Interpretive Summary: The loss of apple fruit in storage is substantial due to decay caused by postharvest pathogens. Although fungicides can effectively control many of these pathogens, public concerns about health and environmental impact may limit their future application. To reduce storage losses and provide a continued source of plentiful food for the consumer, a better understanding gof the mechanism by which postharvest fungal pathogens decay fruit is important in order to develop alternate methods of control. The results of this research indicate that there is only one isozyme of polygalacturonase, a cell wall degrading enzyme produced by Penicillium expansum, the most important postharvest apple pathogen, present in decayed apple fruit. We have purified and characterized this enzyme and are now seeking naturally occurring proteins in the apple fruit which may inhibit the activity of this enzyme. If we can then genetically overexpress this inhibitory protein, it could be used as an alternate method to control postharvest diseases. Apple packing and storage facilities may then be able to reduce the amount of fungicides used to maintain fruit quality in storage.
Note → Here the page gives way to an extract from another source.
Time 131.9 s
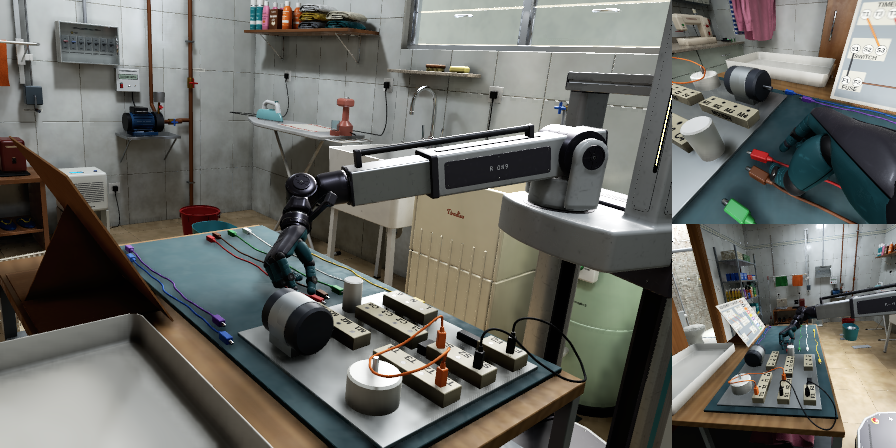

Technical Abstract: A polygalacturonase (PG) was purified from rotted cortical tissue of 'Golden Delicious' apple fruit inoculated with Penicillium expansum. The purified protein had a pI of 8.10 and a molecular mass of 34 kDa. The PG was heat labile and most active at pH 5.5. There were no detectable O- or N-linked glycans associated with the PG polypeptide. The purified enzyme macerated apple tissue in situ and in vitro. PG activity was not affected by purified apple polygalacturonase-inhibiting protein (PGIP). Based on the amino acid sequences determined, three degenerate oligonucleotides were synthesized and used as primers to amplify the flanking regions on the fungal genome by polymerase chain reaction (PCR). Amino acid sequences predicted from the cloned PCR products matched perfectly with the determined amino acid sequences, indicating the fungal origin of purified PG.